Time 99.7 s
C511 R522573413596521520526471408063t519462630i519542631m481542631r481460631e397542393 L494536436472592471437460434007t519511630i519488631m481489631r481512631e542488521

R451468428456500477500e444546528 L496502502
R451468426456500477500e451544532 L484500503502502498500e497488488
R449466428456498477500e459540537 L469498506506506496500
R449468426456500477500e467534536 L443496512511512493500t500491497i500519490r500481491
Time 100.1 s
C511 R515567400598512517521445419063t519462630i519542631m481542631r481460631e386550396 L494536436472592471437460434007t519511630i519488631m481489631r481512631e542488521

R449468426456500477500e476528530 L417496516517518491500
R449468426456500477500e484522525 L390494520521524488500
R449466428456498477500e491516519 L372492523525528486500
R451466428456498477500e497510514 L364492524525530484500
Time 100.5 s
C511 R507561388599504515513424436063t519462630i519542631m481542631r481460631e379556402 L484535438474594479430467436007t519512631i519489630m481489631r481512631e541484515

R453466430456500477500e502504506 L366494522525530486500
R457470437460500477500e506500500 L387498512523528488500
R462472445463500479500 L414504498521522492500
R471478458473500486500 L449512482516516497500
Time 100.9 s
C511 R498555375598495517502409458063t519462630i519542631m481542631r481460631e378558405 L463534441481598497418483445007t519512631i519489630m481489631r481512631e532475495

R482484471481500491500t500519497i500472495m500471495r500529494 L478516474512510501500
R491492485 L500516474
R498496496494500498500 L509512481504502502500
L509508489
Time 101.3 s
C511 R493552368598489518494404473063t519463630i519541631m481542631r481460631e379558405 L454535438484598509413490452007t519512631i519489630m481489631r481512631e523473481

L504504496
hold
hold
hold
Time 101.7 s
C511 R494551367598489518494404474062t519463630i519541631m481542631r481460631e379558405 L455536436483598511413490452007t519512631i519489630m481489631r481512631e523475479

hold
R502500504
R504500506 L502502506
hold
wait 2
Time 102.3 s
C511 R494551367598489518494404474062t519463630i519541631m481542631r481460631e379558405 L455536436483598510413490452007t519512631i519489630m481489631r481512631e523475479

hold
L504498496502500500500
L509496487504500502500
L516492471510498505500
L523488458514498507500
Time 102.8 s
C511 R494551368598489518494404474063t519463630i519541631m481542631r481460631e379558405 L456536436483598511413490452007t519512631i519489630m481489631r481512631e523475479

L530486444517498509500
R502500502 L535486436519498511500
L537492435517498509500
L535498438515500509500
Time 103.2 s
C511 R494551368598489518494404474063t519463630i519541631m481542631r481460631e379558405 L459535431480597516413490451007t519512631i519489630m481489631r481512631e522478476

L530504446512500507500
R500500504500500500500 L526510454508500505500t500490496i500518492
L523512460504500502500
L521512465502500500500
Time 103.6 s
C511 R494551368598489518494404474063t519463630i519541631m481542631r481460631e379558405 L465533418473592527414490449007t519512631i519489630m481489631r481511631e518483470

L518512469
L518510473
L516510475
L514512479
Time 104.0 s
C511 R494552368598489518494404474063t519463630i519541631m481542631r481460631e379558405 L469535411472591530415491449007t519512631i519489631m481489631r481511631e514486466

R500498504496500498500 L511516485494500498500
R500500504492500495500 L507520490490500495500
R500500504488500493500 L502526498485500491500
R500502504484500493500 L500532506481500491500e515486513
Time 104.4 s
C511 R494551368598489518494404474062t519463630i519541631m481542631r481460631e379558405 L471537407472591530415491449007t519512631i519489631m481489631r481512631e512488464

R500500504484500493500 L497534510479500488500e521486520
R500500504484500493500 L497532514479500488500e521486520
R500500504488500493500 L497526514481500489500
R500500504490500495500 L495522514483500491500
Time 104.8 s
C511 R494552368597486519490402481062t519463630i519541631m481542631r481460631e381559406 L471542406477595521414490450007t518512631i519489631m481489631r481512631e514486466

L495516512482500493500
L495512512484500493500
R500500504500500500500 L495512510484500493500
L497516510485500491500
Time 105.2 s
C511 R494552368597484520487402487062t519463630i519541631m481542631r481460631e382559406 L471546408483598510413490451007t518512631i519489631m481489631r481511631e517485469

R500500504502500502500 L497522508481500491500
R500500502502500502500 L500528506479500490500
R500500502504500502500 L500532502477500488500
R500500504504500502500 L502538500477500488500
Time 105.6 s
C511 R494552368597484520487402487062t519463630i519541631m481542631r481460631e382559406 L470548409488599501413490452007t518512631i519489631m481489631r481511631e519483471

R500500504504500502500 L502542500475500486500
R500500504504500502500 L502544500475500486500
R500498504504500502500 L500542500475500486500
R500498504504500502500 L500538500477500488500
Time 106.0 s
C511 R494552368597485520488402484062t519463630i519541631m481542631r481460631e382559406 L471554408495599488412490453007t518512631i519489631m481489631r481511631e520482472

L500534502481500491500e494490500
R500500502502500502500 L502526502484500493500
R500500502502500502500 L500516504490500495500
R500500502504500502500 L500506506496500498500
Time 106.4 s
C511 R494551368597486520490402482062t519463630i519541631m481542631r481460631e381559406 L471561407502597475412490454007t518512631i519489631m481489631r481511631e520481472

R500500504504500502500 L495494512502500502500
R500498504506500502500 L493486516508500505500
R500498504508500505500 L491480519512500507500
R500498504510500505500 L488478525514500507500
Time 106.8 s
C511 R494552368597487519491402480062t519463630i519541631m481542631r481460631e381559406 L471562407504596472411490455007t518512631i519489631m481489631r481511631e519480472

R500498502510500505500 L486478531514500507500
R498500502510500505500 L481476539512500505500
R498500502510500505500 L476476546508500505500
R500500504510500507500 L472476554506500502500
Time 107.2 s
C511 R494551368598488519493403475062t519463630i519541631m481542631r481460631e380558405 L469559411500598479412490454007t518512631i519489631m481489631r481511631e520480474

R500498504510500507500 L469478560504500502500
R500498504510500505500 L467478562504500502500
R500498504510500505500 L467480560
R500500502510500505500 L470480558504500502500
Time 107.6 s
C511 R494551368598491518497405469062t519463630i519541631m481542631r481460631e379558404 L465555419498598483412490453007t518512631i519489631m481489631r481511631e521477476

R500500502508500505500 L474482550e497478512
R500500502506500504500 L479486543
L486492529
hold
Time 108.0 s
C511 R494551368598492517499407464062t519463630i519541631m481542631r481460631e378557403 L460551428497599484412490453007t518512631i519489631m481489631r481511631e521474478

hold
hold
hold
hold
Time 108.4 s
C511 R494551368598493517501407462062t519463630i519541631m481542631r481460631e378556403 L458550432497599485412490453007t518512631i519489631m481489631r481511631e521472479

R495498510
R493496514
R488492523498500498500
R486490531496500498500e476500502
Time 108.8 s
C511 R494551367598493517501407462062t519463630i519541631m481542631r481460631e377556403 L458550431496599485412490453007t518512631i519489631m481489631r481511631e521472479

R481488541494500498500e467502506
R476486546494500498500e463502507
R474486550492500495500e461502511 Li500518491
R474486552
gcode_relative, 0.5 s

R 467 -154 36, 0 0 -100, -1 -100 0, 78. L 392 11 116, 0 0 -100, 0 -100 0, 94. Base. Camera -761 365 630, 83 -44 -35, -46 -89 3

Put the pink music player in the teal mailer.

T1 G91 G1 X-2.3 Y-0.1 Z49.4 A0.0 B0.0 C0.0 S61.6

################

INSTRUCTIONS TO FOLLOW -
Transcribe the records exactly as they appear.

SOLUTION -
Time 99.7 s
C511 R522573413596521520526471408063t519462630i519542631m481542631r481460631e397542393 L494536436472592471437460434007t519511630i519488631m481489631r481512631e542488521

R451468428456500477500e444546528 L496502502
R451468426456500477500e451544532 L484500503502502498500e497488488
R449466428456498477500e459540537 L469498506506506496500
R449468426456500477500e467534536 L443496512511512493500t500491497i500519490r500481491
Time 100.1 s
C511 R515567400598512517521445419063t519462630i519542631m481542631r481460631e386550396 L494536436472592471437460434007t519511630i519488631m481489631r481512631e542488521

R449468426456500477500e476528530 L417496516517518491500
R449468426456500477500e484522525 L390494520521524488500
R449466428456498477500e491516519 L372492523525528486500
R451466428456498477500e497510514 L364492524525530484500
Time 100.5 s
C511 R507561388599504515513424436063t519462630i519542631m481542631r481460631e379556402 L484535438474594479430467436007t519512631i519489630m481489631r481512631e541484515

R453466430456500477500e502504506 L366494522525530486500
R457470437460500477500e506500500 L387498512523528488500
R462472445463500479500 L414504498521522492500
R471478458473500486500 L449512482516516497500
Time 100.9 s
C511 R498555375598495517502409458063t519462630i519542631m481542631r481460631e378558405 L463534441481598497418483445007t519512631i519489630m481489631r481512631e532475495

R482484471481500491500t500519497i500472495m500471495r500529494 L478516474512510501500
R491492485 L500516474
R498496496494500498500 L509512481504502502500
L509508489
Time 101.3 s
C511 R493552368598489518494404473063t519463630i519541631m481542631r481460631e379558405 L454535438484598509413490452007t519512631i519489630m481489631r481512631e523473481

L504504496
hold
hold
hold
Time 101.7 s
C511 R494551367598489518494404474062t519463630i519541631m481542631r481460631e379558405 L455536436483598511413490452007t519512631i519489630m481489631r481512631e523475479

hold
R502500504
R504500506 L502502506
hold
wait 2
Time 102.3 s
C511 R494551367598489518494404474062t519463630i519541631m481542631r481460631e379558405 L455536436483598510413490452007t519512631i519489630m481489631r481512631e523475479

hold
L504498496502500500500
L509496487504500502500
L516492471510498505500
L523488458514498507500
Time 102.8 s
C511 R494551368598489518494404474063t519463630i519541631m481542631r481460631e379558405 L456536436483598511413490452007t519512631i519489630m481489631r481512631e523475479

L530486444517498509500
R502500502 L535486436519498511500
L537492435517498509500
L535498438515500509500
Time 103.2 s
C511 R494551368598489518494404474063t519463630i519541631m481542631r481460631e379558405 L459535431480597516413490451007t519512631i519489630m481489631r481512631e522478476

L530504446512500507500
R500500504500500500500 L526510454508500505500t500490496i500518492
L523512460504500502500
L521512465502500500500
Time 103.6 s
C511 R494551368598489518494404474063t519463630i519541631m481542631r481460631e379558405 L465533418473592527414490449007t519512631i519489630m481489631r481511631e518483470

L518512469
L518510473
L516510475
L514512479
Time 104.0 s
C511 R494552368598489518494404474063t519463630i519541631m481542631r481460631e379558405 L469535411472591530415491449007t519512631i519489631m481489631r481511631e514486466

R500498504496500498500 L511516485494500498500
R500500504492500495500 L507520490490500495500
R500500504488500493500 L502526498485500491500
R500502504484500493500 L500532506481500491500e515486513
Time 104.4 s
C511 R494551368598489518494404474062t519463630i519541631m481542631r481460631e379558405 L471537407472591530415491449007t519512631i519489631m481489631r481512631e512488464

R500500504484500493500 L497534510479500488500e521486520
R500500504484500493500 L497532514479500488500e521486520
R500500504488500493500 L497526514481500489500
R500500504490500495500 L495522514483500491500
Time 104.8 s
C511 R494552368597486519490402481062t519463630i519541631m481542631r481460631e381559406 L471542406477595521414490450007t518512631i519489631m481489631r481512631e514486466

L495516512482500493500
L495512512484500493500
R500500504500500500500 L495512510484500493500
L497516510485500491500
Time 105.2 s
C511 R494552368597484520487402487062t519463630i519541631m481542631r481460631e382559406 L471546408483598510413490451007t518512631i519489631m481489631r481511631e517485469

R500500504502500502500 L497522508481500491500
R500500502502500502500 L500528506479500490500
R500500502504500502500 L500532502477500488500
R500500504504500502500 L502538500477500488500
Time 105.6 s
C511 R494552368597484520487402487062t519463630i519541631m481542631r481460631e382559406 L470548409488599501413490452007t518512631i519489631m481489631r481511631e519483471

R500500504504500502500 L502542500475500486500
R500500504504500502500 L502544500475500486500
R500498504504500502500 L500542500475500486500
R500498504504500502500 L500538500477500488500
Time 106.0 s
C511 R494552368597485520488402484062t519463630i519541631m481542631r481460631e382559406 L471554408495599488412490453007t518512631i519489631m481489631r481511631e520482472

L500534502481500491500e494490500
R500500502502500502500 L502526502484500493500
R500500502502500502500 L500516504490500495500
R500500502504500502500 L500506506496500498500
Time 106.4 s
C511 R494551368597486520490402482062t519463630i519541631m481542631r481460631e381559406 L471561407502597475412490454007t518512631i519489631m481489631r481511631e520481472

R500500504504500502500 L495494512502500502500
R500498504506500502500 L493486516508500505500
R500498504508500505500 L491480519512500507500
R500498504510500505500 L488478525514500507500
Time 106.8 s
C511 R494552368597487519491402480062t519463630i519541631m481542631r481460631e381559406 L471562407504596472411490455007t518512631i519489631m481489631r481511631e519480472

R500498502510500505500 L486478531514500507500
R498500502510500505500 L481476539512500505500
R498500502510500505500 L476476546508500505500
R500500504510500507500 L472476554506500502500
Time 107.2 s
C511 R494551368598488519493403475062t519463630i519541631m481542631r481460631e380558405 L469559411500598479412490454007t518512631i519489631m481489631r481511631e520480474

R500498504510500507500 L469478560504500502500
R500498504510500505500 L467478562504500502500
R500498504510500505500 L467480560
R500500502510500505500 L470480558504500502500
Time 107.6 s
C511 R494551368598491518497405469062t519463630i519541631m481542631r481460631e379558404 L465555419498598483412490453007t518512631i519489631m481489631r481511631e521477476

R500500502508500505500 L474482550e497478512
R500500502506500504500 L479486543
L486492529
hold
Time 108.0 s
C511 R494551368598492517499407464062t519463630i519541631m481542631r481460631e378557403 L460551428497599484412490453007t518512631i519489631m481489631r481511631e521474478

hold
hold
hold
hold
Time 108.4 s
C511 R494551368598493517501407462062t519463630i519541631m481542631r481460631e378556403 L458550432497599485412490453007t518512631i519489631m481489631r481511631e521472479

R495498510
R493496514
R488492523498500498500
R486490531496500498500e476500502
Time 108.8 s
C511 R494551367598493517501407462062t519463630i519541631m481542631r481460631e377556403 L458550431496599485412490453007t518512631i519489631m481489631r481511631e521472479

R481488541494500498500e467502506
R476486546494500498500e463502507
R474486550492500495500e461502511 Li500518491
R474486552
gcode_relative, 0.5 s

R 467 -154 36, 0 0 -100, -1 -100 0, 78. L 392 11 116, 0 0 -100, 0 -100 0, 94. Base. Camera -761 365 630, 83 -44 -35, -46 -89 3

Put the pink music player in the teal mailer.

T1 G91 G1 X-2.3 Y-0.1 Z49.4 A0.0 B0.0 C0.0 S61.6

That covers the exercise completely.